By allowing ads to appear on this site, you support the local businesses who, in turn, support great journalism.
Honoring family farms
Centennial farms from Bulloch to be honored at Georgia State Fair
Garfield Hall Farm for Web
Left to right, Gwen West, Alphonso Hall and Sandra Cummings stand out at the Garfield Hall farm in Bulloch County. - photo by Special

      Two Bulloch County farms were selected recently to receive the prestigious Centennial Family Farm Award given annually by the Georgia Department of Natural Resources.
      On Friday, the J. Leahmon Akins farm and the Garfield Hall farm will be recognized as farms that have been owned by members of the same family for 100 years or more that are not listed in the National Register of Historic Places.
      The award was established in 1993, and 359 farms across the state have been recognized since that time.
      "It is important that we look at these farms in both economic terms and cultural terms," said Steven Moffson, Georgia Centennial Farm committee chair. "There was a time when all of the farms being recognized were important in sustaining their communities. Many had a store or a grist mill which served as the heart of a community."
       James Garfield Hall's granddaughter Sandra Cummings remembers very well working in the store on her grandfather's farm. "We sold gasoline from Gulf Oil, and had a little store as well," she said. "My grandfather let us take turns operating the store and collecting the money. It was so great. We would sell a lot of what we harvested in the store from fruit to peanuts."
       Bordering Highway 80 just east of Portal, Cummings said her grandfather purchased the 169 acre farm from his cousin R. D. Saturday for $3,980 in 1928. "It had been in the family since 1904 when Adolphus Saturday purchased the land from the J.W. Deal family," she said. "We are very proud that we have been able to keep it in the family all of these years."
Cummings said the land is no longer being farmed for row crops, but has been planted with trees.
       "In 1972, we leased out the land for farming, because my grandfather had passed away a few years earlier, and there really wasn't anyone to farm it," she said. "During the time he was alive, it was a very productive farm. Now it is planted with pines."

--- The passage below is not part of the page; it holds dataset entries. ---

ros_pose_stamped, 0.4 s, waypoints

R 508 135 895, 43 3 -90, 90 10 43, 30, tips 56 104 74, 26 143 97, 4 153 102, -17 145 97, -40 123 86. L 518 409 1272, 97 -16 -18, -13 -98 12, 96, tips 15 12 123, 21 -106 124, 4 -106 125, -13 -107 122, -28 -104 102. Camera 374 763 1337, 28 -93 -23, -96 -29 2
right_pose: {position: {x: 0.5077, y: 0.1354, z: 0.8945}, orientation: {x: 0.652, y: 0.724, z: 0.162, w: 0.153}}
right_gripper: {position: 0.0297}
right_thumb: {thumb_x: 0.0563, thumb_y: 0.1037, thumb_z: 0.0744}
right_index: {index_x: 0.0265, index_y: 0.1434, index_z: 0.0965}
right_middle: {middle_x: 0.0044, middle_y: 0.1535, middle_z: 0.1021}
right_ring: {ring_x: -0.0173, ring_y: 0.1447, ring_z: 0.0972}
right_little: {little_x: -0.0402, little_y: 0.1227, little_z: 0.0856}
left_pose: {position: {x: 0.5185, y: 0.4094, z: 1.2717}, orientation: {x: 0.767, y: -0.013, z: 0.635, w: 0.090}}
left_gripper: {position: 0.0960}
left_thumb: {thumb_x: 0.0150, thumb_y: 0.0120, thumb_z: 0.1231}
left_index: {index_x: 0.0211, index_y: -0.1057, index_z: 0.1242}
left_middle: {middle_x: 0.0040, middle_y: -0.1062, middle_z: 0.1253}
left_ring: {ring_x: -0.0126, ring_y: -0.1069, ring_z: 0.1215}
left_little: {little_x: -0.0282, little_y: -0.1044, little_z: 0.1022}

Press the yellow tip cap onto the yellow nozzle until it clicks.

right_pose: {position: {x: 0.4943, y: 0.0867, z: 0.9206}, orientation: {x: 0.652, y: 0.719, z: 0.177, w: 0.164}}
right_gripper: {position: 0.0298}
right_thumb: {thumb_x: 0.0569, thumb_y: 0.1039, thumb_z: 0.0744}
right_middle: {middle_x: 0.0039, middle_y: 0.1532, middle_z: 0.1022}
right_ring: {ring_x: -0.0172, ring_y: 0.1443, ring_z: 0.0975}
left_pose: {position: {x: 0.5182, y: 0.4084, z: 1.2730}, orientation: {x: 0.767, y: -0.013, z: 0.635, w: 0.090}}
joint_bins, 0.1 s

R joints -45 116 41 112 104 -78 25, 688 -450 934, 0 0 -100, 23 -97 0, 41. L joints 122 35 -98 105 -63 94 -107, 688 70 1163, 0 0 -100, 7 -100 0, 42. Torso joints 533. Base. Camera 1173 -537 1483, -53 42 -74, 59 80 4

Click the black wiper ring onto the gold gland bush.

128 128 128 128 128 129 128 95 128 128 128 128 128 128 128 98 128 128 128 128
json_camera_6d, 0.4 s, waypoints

       Edwin Akins and his family also have been able to keep their ancestors farmland in the family. "My grandfather John Benjamin Akins began acquiring land in the eastern part of Bulloch County in 1908," Akins said. "He eventually owned as much as 2,100 acres. With the exception of 25 acres or so, that land remains in the Akins family."
       Akins said he owns 289.3 acres that was left to him by his father, J. Leahmon Akins. "John Benjamin Akins had 10 children," he said. "Most of the land ended up with his four sons. My father was one of those sons."
       Akins said he is very proud of what his grandfather was able to accomplish. "The community where he lived is called the Akins Community," he said. "My grandfather passed away in 1950 in his rocking chair on the front porch. He loved farming, and he loved his land. He passed that onto each of us."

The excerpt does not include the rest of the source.